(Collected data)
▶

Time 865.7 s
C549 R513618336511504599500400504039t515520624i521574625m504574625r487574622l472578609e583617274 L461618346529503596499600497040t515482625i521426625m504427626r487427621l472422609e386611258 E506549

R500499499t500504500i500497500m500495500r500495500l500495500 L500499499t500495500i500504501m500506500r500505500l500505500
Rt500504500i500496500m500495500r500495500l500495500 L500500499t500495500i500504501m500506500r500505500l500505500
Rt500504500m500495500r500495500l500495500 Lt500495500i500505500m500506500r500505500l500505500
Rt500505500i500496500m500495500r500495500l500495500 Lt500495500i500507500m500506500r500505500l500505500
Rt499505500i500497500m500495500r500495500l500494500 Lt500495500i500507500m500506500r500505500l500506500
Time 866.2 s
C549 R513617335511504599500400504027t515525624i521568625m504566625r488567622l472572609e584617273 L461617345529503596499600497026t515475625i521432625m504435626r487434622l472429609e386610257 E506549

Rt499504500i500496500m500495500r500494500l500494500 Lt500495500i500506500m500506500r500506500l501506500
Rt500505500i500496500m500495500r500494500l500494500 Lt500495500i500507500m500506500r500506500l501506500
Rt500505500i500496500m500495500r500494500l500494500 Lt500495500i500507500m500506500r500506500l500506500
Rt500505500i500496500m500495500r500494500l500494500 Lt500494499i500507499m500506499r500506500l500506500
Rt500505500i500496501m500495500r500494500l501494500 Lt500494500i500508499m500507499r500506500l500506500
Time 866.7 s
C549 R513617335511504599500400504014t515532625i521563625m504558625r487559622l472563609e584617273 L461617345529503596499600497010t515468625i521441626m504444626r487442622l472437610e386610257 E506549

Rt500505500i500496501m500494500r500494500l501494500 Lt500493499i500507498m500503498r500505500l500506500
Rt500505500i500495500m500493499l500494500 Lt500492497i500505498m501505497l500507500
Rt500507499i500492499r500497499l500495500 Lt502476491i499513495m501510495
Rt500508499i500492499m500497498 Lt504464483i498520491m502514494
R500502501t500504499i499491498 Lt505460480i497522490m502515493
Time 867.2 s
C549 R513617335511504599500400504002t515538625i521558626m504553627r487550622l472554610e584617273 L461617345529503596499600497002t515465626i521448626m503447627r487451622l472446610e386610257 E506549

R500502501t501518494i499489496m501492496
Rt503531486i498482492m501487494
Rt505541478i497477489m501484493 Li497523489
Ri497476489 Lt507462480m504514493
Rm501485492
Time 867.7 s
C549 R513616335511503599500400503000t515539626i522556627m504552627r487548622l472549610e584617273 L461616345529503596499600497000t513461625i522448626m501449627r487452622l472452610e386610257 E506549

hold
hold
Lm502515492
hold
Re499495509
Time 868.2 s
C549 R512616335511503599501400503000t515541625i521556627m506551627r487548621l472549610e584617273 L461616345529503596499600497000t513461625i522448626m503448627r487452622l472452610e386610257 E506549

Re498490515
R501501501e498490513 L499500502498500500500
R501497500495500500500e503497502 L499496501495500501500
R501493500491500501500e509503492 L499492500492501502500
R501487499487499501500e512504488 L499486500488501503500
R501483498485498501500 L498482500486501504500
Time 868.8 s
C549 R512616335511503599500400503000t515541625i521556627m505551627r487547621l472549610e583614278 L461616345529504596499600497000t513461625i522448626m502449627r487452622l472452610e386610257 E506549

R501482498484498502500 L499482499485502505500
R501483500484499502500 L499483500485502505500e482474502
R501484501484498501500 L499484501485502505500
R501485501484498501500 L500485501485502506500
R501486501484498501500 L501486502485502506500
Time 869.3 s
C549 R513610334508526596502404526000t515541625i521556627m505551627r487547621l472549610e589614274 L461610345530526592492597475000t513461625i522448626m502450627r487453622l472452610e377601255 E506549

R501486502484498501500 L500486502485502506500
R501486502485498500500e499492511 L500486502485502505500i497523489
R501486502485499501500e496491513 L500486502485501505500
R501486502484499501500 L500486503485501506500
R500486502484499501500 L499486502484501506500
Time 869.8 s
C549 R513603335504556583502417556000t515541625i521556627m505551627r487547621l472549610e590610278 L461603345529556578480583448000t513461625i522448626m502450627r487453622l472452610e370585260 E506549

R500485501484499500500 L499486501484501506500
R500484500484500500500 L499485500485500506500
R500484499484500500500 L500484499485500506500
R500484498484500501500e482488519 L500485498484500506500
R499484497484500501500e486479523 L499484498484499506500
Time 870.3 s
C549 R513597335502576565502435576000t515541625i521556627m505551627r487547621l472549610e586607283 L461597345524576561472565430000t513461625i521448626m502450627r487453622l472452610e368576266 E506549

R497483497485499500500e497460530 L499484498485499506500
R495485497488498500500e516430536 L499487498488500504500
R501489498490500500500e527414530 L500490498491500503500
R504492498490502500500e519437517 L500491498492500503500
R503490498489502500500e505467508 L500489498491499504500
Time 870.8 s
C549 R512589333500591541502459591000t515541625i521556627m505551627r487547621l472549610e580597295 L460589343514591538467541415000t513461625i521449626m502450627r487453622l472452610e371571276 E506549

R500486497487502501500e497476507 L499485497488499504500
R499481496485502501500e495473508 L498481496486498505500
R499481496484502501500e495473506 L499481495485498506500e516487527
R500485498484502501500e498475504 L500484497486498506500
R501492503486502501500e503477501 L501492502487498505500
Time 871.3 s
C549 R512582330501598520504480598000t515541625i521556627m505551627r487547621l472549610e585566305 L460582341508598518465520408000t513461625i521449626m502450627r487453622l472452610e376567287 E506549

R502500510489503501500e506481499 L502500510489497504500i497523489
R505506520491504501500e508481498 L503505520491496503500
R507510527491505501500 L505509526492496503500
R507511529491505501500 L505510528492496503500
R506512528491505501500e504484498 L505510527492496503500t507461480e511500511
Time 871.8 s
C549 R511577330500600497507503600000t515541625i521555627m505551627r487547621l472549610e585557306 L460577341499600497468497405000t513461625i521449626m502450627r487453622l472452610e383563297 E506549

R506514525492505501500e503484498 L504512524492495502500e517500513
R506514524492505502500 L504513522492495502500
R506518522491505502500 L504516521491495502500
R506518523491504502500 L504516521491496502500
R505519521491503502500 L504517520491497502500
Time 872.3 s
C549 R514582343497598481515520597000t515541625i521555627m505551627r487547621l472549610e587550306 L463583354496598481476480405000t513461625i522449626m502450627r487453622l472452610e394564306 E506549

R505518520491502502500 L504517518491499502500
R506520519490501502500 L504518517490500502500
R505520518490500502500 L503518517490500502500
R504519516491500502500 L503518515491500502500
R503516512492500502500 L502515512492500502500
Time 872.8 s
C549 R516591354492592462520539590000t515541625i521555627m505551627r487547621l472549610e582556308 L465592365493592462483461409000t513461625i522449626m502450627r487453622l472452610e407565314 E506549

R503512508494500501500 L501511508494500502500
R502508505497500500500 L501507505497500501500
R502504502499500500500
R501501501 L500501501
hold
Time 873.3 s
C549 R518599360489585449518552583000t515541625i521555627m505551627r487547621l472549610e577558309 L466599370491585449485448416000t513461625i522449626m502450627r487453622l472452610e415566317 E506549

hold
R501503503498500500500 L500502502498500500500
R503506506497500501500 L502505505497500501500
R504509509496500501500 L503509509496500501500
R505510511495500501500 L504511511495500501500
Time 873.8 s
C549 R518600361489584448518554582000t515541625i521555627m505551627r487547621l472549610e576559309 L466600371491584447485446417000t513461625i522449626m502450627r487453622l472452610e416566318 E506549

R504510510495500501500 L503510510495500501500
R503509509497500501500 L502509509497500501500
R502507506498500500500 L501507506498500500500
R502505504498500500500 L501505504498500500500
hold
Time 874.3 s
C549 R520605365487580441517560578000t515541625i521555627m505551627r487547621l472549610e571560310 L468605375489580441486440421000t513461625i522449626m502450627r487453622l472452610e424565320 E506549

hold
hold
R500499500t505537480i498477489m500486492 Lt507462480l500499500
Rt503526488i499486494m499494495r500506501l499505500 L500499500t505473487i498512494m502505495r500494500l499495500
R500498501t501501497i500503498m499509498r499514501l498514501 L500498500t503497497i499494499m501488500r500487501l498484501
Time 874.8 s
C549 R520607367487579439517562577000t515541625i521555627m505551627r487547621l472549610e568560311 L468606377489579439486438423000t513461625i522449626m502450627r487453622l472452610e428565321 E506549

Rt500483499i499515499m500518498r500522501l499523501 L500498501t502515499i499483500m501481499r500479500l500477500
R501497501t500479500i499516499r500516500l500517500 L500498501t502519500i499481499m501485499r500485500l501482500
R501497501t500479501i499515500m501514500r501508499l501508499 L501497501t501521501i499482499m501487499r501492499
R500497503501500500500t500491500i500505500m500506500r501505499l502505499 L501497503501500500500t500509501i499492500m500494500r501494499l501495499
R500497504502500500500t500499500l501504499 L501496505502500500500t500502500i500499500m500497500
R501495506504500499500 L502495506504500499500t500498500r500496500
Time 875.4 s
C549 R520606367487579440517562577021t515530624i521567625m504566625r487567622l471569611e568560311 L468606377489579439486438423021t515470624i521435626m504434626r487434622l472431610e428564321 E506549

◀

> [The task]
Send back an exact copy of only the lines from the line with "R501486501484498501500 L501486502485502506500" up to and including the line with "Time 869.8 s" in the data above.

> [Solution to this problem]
R501486501484498501500 L501486502485502506500
Time 869.3 s
C549 R513610334508526596502404526000t515541625i521556627m505551627r487547621l472549610e589614274 L461610345530526592492597475000t513461625i522448626m502450627r487453622l472452610e377601255 E506549

R501486502484498501500 L500486502485502506500
R501486502485498500500e499492511 L500486502485502505500i497523489
R501486502485499501500e496491513 L500486502485501505500
R501486502484499501500 L500486503485501506500
R500486502484499501500 L499486502484501506500
Time 869.8 s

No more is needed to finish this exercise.